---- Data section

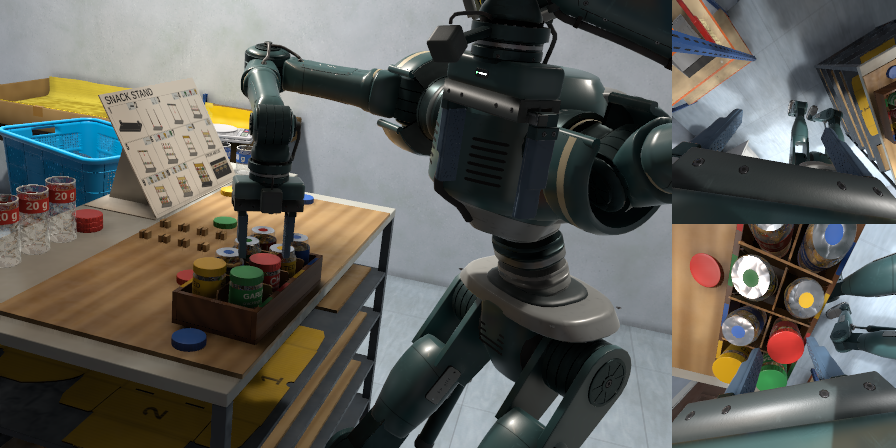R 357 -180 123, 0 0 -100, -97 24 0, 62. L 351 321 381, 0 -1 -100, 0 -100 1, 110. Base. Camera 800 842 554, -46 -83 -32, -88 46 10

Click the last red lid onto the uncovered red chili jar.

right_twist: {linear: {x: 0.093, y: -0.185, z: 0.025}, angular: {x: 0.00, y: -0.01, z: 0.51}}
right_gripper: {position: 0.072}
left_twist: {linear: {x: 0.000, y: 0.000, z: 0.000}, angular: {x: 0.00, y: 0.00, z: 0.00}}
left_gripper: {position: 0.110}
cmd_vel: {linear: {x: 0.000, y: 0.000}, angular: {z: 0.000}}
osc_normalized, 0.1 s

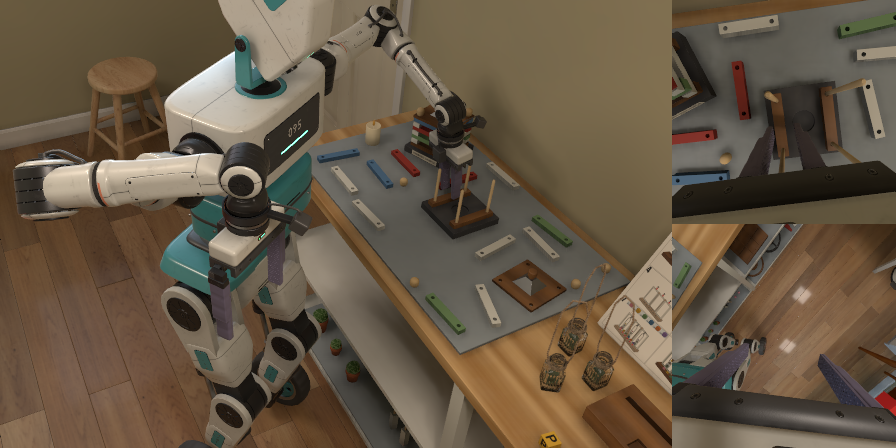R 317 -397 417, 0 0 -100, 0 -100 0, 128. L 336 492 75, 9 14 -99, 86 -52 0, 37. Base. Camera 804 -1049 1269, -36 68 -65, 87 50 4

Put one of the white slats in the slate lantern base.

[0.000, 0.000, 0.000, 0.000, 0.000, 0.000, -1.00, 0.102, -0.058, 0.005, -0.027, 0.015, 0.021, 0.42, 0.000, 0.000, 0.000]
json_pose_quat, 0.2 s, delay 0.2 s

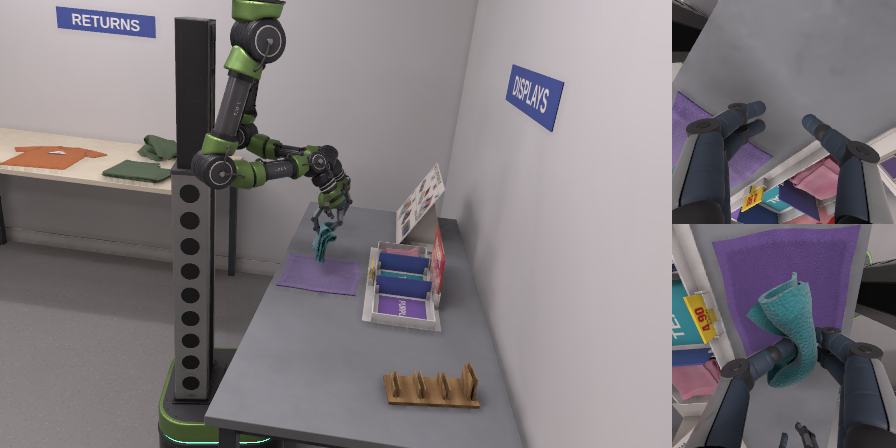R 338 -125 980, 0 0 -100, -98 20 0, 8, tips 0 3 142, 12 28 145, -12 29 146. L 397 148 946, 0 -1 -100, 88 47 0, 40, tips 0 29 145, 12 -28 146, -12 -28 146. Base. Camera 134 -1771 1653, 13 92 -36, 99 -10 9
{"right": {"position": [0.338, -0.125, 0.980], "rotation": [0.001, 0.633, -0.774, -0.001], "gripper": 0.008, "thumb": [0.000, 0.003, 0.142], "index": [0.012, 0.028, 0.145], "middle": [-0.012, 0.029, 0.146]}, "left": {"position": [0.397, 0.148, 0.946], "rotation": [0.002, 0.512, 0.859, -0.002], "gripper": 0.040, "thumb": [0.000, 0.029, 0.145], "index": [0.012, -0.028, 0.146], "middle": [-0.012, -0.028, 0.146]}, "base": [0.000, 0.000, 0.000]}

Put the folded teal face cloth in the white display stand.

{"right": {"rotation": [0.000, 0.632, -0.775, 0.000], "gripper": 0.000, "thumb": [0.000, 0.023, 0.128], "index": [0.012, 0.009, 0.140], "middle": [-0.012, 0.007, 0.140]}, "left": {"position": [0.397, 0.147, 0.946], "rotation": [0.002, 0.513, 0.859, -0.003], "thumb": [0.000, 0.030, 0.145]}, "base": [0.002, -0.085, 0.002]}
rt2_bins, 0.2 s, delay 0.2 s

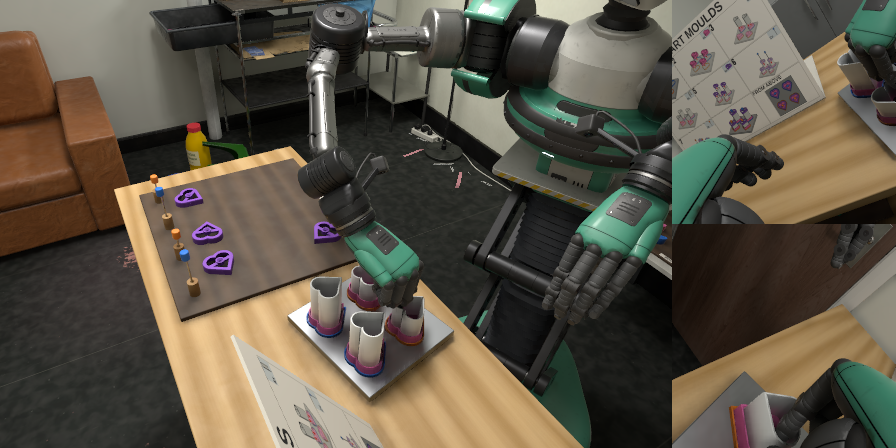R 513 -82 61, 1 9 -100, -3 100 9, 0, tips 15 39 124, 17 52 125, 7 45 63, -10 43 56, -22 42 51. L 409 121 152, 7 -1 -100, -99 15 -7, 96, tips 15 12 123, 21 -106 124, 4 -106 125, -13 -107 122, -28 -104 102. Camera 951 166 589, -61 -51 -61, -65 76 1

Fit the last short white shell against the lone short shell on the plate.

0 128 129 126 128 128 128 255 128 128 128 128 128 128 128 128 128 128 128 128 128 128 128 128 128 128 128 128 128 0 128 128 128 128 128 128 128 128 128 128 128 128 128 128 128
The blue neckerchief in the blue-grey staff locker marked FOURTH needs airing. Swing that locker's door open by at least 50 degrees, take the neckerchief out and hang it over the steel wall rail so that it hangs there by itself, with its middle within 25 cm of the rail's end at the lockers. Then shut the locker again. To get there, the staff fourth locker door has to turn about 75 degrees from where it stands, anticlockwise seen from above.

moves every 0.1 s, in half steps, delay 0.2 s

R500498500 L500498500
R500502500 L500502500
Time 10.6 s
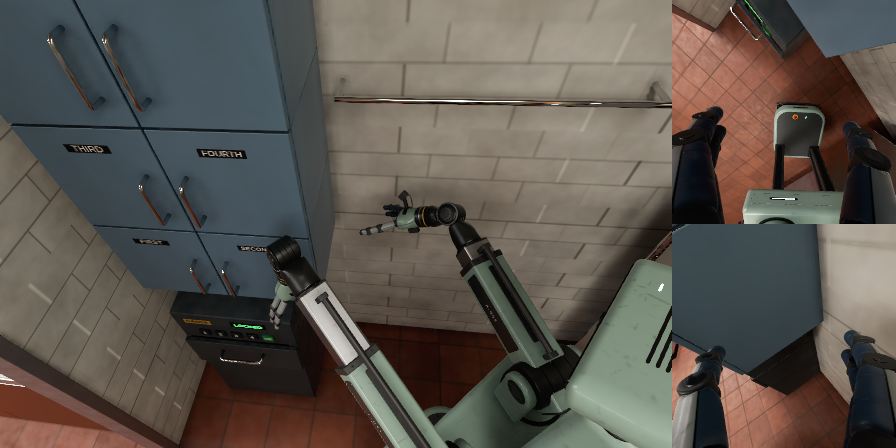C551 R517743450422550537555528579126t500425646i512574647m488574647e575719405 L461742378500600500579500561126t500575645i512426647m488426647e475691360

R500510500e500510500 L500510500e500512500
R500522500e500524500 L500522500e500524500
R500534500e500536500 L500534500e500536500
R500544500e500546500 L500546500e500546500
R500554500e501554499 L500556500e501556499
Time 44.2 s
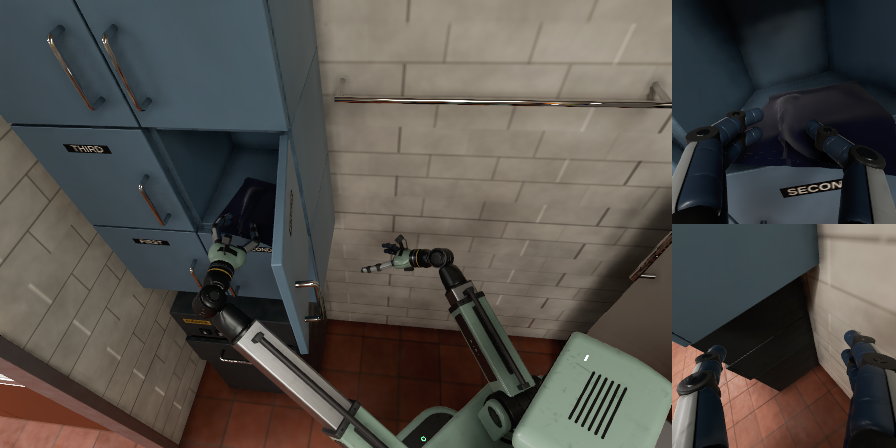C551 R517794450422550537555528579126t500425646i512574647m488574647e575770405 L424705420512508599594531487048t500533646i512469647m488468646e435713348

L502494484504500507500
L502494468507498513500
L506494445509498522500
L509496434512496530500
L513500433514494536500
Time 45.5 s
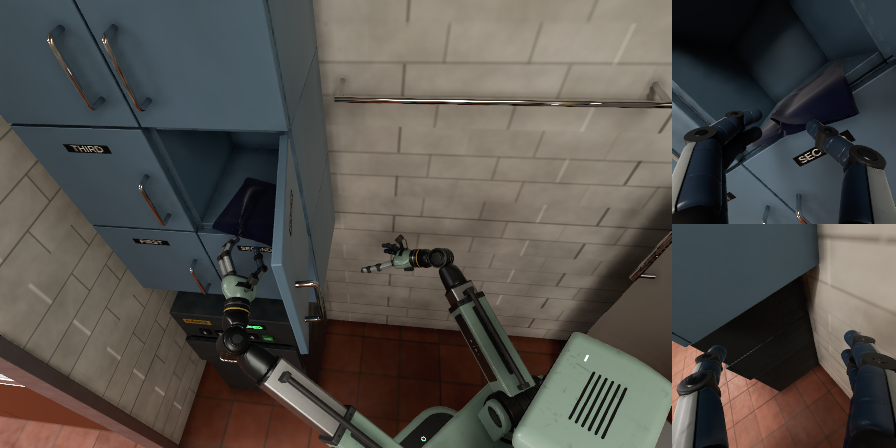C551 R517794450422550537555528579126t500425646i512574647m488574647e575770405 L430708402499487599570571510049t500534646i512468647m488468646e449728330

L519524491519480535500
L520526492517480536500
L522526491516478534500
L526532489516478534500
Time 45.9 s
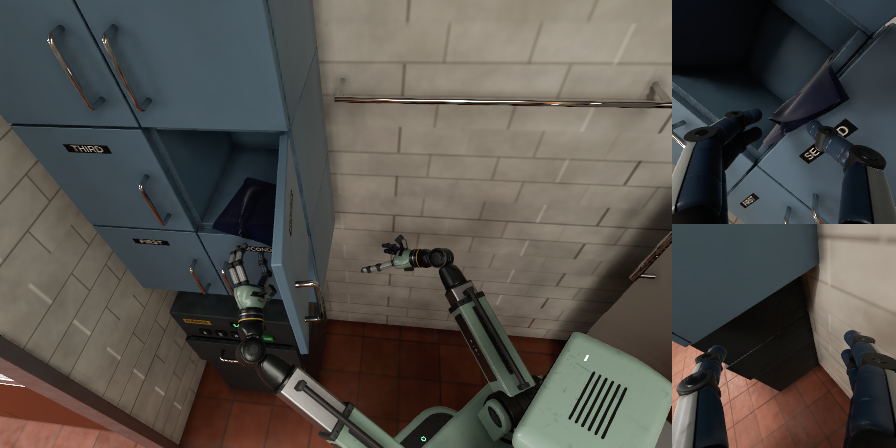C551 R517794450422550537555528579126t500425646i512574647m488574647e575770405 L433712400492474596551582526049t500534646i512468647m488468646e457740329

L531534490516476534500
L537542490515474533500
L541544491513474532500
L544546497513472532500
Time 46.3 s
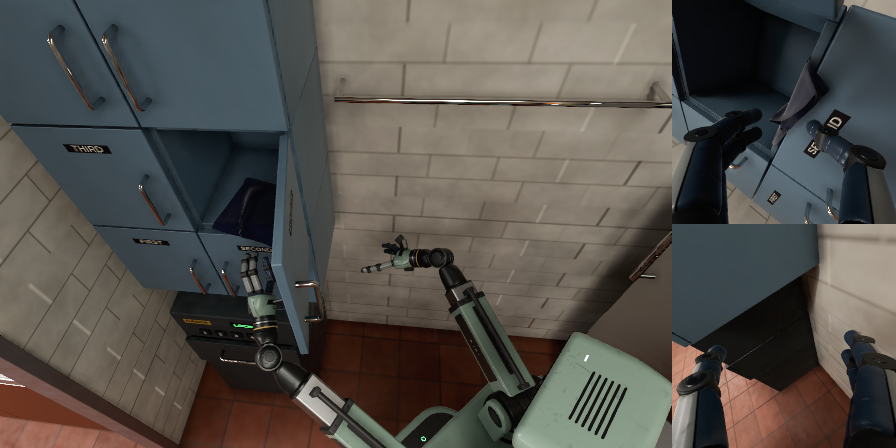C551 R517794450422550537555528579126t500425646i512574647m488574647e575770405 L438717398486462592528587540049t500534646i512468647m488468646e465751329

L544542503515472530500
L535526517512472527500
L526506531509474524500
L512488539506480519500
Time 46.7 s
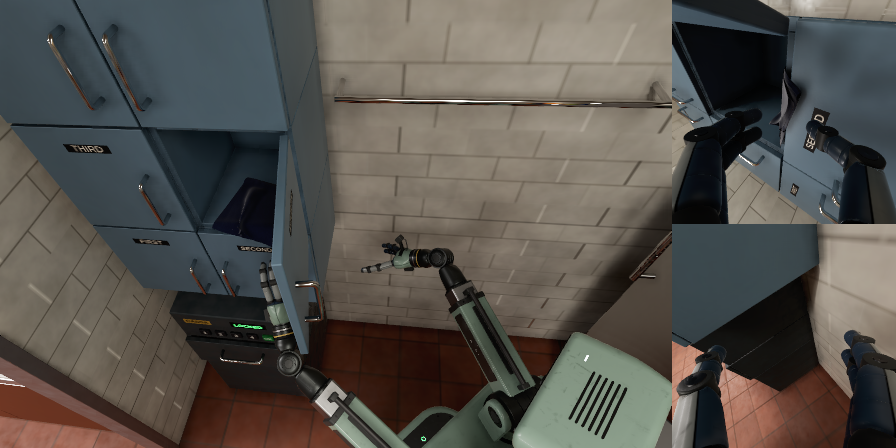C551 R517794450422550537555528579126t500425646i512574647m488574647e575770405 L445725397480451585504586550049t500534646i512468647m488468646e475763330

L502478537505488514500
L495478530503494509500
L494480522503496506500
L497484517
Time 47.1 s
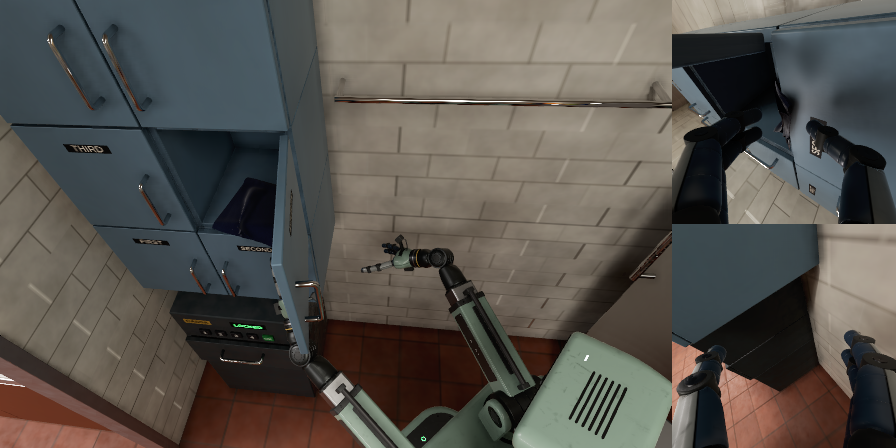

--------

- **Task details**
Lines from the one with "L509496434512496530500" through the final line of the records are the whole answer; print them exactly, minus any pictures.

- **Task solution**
L509496434512496530500
L513500433514494536500
Time 45.5 s
C551 R517794450422550537555528579126t500425646i512574647m488574647e575770405 L430708402499487599570571510049t500534646i512468647m488468646e449728330

L519524491519480535500
L520526492517480536500
L522526491516478534500
L526532489516478534500
Time 45.9 s
C551 R517794450422550537555528579126t500425646i512574647m488574647e575770405 L433712400492474596551582526049t500534646i512468647m488468646e457740329

L531534490516476534500
L537542490515474533500
L541544491513474532500
L544546497513472532500
Time 46.3 s
C551 R517794450422550537555528579126t500425646i512574647m488574647e575770405 L438717398486462592528587540049t500534646i512468647m488468646e465751329

L544542503515472530500
L535526517512472527500
L526506531509474524500
L512488539506480519500
Time 46.7 s
C551 R517794450422550537555528579126t500425646i512574647m488574647e575770405 L445725397480451585504586550049t500534646i512468647m488468646e475763330

L502478537505488514500
L495478530503494509500
L494480522503496506500
L497484517
Time 47.1 s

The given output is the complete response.